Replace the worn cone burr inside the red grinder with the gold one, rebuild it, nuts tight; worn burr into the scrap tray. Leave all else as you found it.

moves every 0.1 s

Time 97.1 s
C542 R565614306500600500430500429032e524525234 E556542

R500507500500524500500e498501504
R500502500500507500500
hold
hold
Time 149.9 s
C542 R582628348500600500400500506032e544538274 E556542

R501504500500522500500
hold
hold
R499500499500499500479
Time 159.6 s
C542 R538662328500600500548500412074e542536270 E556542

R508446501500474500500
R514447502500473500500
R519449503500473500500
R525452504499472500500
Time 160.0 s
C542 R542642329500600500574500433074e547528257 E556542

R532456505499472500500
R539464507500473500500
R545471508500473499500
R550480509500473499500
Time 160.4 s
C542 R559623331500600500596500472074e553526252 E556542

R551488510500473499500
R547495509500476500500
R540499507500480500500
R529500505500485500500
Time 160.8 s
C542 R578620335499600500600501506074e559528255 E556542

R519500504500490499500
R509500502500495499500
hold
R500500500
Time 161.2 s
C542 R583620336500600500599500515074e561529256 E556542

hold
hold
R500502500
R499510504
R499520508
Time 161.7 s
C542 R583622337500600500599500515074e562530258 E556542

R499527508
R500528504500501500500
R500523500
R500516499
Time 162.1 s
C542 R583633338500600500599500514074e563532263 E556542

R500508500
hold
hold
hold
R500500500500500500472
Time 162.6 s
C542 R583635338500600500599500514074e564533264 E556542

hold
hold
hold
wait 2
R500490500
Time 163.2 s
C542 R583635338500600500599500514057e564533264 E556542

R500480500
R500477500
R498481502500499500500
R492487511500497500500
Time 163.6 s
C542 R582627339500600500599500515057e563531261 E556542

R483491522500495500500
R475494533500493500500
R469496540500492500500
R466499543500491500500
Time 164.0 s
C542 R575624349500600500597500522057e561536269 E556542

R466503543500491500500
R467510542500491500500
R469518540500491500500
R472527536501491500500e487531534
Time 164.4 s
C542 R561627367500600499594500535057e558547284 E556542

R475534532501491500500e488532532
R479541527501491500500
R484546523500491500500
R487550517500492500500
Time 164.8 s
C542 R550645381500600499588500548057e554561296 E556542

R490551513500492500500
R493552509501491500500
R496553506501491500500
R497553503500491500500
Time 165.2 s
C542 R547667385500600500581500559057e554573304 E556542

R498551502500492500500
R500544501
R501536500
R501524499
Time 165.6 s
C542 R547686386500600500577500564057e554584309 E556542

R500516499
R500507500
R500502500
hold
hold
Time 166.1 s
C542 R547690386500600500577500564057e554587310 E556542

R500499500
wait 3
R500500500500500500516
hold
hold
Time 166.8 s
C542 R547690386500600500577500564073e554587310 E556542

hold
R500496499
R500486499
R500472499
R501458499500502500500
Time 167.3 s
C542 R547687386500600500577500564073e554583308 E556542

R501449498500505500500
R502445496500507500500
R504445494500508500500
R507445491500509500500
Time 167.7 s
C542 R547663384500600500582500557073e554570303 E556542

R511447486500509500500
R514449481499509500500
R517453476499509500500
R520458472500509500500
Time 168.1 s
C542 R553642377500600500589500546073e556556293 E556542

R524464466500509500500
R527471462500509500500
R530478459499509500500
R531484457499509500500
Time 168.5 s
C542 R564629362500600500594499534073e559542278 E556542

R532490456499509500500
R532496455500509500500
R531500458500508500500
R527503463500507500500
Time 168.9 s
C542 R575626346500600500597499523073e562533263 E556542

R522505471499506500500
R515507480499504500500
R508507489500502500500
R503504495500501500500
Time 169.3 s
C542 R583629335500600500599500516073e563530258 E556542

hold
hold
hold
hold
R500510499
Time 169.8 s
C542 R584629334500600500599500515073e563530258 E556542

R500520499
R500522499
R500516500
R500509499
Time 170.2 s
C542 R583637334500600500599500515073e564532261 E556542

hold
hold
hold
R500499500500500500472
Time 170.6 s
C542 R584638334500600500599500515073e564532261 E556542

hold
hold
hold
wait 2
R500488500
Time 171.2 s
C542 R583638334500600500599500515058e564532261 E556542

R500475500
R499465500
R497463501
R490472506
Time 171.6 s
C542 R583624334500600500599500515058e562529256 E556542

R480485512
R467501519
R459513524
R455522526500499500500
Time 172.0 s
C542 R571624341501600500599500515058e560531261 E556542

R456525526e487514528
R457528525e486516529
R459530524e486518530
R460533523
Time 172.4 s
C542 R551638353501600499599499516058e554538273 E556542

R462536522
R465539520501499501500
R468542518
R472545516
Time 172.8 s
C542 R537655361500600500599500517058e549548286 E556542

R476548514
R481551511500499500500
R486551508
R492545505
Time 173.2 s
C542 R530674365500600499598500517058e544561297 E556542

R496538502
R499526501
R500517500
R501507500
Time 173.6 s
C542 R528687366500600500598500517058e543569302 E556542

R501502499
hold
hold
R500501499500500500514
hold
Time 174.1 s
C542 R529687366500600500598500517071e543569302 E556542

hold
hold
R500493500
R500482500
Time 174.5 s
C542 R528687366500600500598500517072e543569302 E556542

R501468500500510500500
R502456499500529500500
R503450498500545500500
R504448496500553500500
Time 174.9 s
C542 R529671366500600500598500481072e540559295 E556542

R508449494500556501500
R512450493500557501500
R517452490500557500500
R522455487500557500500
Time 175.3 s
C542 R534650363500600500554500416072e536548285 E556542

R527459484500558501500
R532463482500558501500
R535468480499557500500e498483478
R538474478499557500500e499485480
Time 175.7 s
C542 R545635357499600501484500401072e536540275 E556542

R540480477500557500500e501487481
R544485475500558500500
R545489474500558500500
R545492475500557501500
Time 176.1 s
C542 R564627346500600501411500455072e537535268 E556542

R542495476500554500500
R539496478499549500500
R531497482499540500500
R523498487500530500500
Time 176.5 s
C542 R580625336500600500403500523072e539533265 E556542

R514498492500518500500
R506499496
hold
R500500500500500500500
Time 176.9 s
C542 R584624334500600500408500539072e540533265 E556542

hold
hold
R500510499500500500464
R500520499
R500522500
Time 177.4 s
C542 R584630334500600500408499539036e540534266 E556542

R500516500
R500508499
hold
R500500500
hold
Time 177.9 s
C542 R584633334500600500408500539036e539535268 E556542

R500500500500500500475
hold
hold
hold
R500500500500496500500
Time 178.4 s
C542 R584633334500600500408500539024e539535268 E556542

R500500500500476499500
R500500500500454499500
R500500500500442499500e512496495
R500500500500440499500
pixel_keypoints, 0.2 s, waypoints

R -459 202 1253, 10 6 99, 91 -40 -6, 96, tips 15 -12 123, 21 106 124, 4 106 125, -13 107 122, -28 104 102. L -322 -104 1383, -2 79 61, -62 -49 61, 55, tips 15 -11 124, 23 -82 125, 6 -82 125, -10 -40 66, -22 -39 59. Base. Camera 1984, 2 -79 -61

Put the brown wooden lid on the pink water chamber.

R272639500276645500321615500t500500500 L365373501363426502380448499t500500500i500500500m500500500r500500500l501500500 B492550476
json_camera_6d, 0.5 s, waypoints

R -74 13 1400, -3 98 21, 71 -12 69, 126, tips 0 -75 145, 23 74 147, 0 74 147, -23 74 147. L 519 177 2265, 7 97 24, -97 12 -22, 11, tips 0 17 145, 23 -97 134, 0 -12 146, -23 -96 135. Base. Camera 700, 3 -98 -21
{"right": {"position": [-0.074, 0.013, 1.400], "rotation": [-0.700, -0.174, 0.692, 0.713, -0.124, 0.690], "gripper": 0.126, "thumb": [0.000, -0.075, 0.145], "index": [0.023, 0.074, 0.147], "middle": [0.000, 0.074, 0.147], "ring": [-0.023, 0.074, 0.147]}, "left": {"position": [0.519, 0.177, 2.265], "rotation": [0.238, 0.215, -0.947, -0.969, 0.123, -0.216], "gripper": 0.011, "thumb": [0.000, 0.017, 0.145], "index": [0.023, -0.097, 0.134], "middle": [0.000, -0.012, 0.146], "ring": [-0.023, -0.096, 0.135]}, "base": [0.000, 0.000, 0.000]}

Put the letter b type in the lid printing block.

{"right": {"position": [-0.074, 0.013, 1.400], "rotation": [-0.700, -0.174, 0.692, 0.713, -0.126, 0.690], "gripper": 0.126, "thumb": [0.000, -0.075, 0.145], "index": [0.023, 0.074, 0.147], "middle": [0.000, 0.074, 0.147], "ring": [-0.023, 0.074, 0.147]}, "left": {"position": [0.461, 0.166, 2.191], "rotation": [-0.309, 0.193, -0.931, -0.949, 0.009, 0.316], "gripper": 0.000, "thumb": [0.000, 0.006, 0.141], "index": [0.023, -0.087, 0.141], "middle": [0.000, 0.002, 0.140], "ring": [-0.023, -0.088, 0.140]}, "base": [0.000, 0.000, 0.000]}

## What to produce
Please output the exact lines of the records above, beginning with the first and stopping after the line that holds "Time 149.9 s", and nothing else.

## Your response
Replace the worn cone burr inside the red grinder with the gold one, rebuild it, nuts tight; worn burr into the scrap tray. Leave all else as you found it.

moves every 0.1 s

Time 97.1 s
C542 R565614306500600500430500429032e524525234 E556542

R500507500500524500500e498501504
R500502500500507500500
hold
hold
Time 149.9 s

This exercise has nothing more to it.